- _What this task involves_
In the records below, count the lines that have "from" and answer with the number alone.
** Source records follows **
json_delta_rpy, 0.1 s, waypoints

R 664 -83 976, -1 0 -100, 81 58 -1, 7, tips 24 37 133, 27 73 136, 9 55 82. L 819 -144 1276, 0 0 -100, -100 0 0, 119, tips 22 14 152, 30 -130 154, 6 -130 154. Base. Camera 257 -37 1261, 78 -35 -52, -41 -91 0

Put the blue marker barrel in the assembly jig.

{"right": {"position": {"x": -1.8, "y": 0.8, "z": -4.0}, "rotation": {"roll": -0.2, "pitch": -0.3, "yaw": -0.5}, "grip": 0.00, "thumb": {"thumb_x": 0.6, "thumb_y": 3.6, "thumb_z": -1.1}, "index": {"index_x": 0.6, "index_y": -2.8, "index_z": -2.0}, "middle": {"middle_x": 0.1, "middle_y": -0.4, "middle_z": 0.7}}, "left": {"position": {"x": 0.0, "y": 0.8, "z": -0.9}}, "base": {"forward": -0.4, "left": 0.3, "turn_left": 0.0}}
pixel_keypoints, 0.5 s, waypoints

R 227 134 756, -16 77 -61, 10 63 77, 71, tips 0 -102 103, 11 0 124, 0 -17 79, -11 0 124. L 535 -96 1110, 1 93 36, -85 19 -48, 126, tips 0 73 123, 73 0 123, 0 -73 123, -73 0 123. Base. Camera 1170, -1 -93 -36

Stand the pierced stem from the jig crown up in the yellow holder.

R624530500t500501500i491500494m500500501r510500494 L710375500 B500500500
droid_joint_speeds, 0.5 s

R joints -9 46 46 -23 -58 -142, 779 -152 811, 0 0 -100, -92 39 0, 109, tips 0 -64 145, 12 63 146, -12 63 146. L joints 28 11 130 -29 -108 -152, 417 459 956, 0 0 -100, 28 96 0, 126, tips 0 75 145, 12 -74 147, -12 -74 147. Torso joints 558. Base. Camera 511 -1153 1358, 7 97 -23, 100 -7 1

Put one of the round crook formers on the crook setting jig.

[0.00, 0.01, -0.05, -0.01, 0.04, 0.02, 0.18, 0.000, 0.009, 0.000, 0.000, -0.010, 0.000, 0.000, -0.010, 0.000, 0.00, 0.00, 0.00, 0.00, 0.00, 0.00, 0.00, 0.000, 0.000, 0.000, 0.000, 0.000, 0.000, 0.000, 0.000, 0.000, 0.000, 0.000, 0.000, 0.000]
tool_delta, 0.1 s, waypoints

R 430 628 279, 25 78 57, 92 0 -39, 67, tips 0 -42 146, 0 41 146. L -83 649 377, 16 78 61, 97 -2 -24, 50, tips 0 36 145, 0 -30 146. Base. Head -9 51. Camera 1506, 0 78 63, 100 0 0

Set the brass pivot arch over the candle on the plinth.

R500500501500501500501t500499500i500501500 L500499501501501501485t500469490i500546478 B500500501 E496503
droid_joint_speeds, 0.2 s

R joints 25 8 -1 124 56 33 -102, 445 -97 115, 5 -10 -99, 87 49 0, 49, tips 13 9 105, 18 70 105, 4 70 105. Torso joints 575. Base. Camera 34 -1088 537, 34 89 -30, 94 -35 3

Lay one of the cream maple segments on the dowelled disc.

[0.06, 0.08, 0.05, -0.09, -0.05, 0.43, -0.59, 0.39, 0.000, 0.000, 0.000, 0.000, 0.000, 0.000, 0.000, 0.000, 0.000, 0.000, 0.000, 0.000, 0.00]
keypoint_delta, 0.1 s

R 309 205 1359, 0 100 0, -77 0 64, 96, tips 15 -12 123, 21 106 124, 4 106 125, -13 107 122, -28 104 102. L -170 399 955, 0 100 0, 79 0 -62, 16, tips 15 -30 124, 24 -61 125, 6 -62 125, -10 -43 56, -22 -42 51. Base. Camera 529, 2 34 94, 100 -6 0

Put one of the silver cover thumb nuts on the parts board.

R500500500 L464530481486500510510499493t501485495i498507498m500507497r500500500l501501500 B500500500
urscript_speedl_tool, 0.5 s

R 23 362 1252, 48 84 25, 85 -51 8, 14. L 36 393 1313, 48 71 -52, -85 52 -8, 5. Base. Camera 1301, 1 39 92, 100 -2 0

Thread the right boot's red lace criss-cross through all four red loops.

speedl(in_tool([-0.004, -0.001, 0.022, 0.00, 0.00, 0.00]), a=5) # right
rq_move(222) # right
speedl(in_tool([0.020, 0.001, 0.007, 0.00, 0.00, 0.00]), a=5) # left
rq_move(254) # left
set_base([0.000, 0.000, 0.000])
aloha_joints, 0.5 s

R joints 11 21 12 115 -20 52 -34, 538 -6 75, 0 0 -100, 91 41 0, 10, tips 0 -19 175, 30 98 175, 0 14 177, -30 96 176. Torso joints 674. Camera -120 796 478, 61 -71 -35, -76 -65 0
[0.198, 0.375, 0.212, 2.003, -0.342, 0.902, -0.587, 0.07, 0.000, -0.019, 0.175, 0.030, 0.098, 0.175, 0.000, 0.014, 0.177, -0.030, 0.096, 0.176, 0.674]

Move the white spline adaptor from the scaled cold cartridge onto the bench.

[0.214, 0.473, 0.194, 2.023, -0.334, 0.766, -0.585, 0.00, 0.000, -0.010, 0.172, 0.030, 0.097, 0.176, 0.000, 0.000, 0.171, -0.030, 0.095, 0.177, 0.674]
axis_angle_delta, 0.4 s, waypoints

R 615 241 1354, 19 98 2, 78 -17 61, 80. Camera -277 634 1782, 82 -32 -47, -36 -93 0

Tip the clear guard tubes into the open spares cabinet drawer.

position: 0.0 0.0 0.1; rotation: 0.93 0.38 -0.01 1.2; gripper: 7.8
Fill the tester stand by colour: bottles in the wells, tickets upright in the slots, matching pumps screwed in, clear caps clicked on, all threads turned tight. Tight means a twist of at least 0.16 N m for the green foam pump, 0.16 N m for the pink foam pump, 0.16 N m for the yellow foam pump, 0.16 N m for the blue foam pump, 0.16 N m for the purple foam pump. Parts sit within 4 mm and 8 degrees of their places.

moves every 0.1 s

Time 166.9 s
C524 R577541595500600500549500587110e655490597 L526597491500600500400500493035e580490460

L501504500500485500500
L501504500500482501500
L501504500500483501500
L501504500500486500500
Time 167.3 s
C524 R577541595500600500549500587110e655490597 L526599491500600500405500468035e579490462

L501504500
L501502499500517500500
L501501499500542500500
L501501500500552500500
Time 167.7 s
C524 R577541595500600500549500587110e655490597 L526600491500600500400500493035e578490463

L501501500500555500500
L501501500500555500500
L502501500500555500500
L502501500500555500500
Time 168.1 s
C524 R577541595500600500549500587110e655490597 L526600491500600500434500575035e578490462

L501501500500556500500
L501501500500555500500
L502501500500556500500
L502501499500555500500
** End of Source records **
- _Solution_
2